Test functions in isolation by providing only the effects they need:

pub struct Balances { pub balance: u256 }
impl Balances {
pub fn get(self, account: u256) -> u256 {
let _ = account
self.balance
}
}
fn validate_transfer(from: u256, amount: u256) -> bool uses (balances: Balances) {
balances.get(from) >= amount
}
fn test_validate_transfer() {
let balances = Balances { balance: 100 }
with (Balances = balances) {
assert(validate_transfer(1, 50) == true, "should allow 50")
assert(validate_transfer(1, 150) == false, "should reject 150")
}
}

Pure functions (no effects) need no setup at all:

fn calculate_shares(amount: u256, total: u256, supply: u256) -> u256 {
if total == 0 {
amount
} else {
amount * supply / total
}
}

Tests can call pure functions directly without any setup:

fn test_calculate_shares() {
// No setup needed, just call the function
assert(calculate_shares(100, 1000, 500) == 50, "shares calc 1")
assert(calculate_shares(100, 0, 0) == 100, "shares calc 2")
}
// Just by reading this signature, you know:
// - It needs caller context
// - It reads token store
// - It modifies balances
// - It writes to event log
fn transfer(to: u256, amount: u256)
uses (ctx: Ctx, tokens: TokenStore, mut balances: Balances, mut log: EventLog)
{
}

Effects create explicit dependency graphs:

fn inner1() uses (a: A) {
}
fn inner2() uses (b: B) {
}
fn outer() uses (a: A, b: B) {
inner1() // Uses effect A
inner2() // Uses effect B
}

You can trace exactly how effects flow through your code.

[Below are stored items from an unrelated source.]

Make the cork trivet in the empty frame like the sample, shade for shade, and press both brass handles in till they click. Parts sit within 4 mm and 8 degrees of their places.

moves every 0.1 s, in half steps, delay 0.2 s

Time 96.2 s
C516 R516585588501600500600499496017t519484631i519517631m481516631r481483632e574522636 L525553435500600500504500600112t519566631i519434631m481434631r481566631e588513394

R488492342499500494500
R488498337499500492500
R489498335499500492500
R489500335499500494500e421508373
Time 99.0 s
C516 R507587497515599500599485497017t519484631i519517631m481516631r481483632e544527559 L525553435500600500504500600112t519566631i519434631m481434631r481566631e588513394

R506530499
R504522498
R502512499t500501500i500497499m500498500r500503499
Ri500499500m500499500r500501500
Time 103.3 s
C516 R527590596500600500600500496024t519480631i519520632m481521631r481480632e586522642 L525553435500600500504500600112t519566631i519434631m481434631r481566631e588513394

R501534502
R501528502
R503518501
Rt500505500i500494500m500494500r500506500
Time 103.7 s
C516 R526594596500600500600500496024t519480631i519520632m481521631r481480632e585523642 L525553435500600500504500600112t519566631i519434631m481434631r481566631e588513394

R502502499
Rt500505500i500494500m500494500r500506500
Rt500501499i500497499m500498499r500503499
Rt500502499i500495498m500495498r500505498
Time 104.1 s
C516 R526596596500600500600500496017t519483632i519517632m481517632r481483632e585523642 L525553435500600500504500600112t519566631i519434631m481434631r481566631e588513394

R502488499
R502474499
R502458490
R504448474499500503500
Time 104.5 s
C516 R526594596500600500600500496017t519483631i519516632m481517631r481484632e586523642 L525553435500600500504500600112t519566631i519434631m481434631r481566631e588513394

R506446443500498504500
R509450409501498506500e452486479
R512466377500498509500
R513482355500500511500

When refactoring, the compiler catches missing effects:

pub struct Config { pub multiplier: u256 }
// Before: function was pure
fn calculate_v1(x: u256) -> u256 {
x * 2
}
// After: now needs Config
fn calculate_v2(x: u256) -> u256 uses (config: Config) {
x * config.multiplier
}
// Compiler catches any call site that doesn't provide Config

All effect checking happens at compile time:

  • No runtime overhead for effect tracking
  • Missing effects are caught before deployment
  • Effect mismatches are compilation errors
fn risky_operation() uses (mut state: CriticalState) {
}
// This would cause a compiler error:
// fn caller() {
// risky_operation() // Error: CriticalState not available
// }
// Must declare the effect to call risky_operation
fn valid_caller() uses (mut state: CriticalState) {
risky_operation()
}

This error appears at compile time, not when the contract is deployed or called.

AspectWithout EffectsWith Effects
DependenciesHidden in implementationVisible in signature
Security auditMust read all codeCheck signatures first
TestingComplex mockingSimple effect injection
RefactoringRuntime errorsCompile-time errors
Principle of least privilegeManual disciplineCompiler enforced

Effects transform implicit dependencies into explicit, compiler-checked declarations:

  1. Security: Limit what each function can access
  2. Testability: Mock effects easily for isolated tests
  3. Reasoning: Understand code from signatures alone
  4. Safety: Catch errors at compile time, not runtime

For smart contracts where security is critical and bugs are costly, effects provide essential guarantees that make your code safer and more maintainable.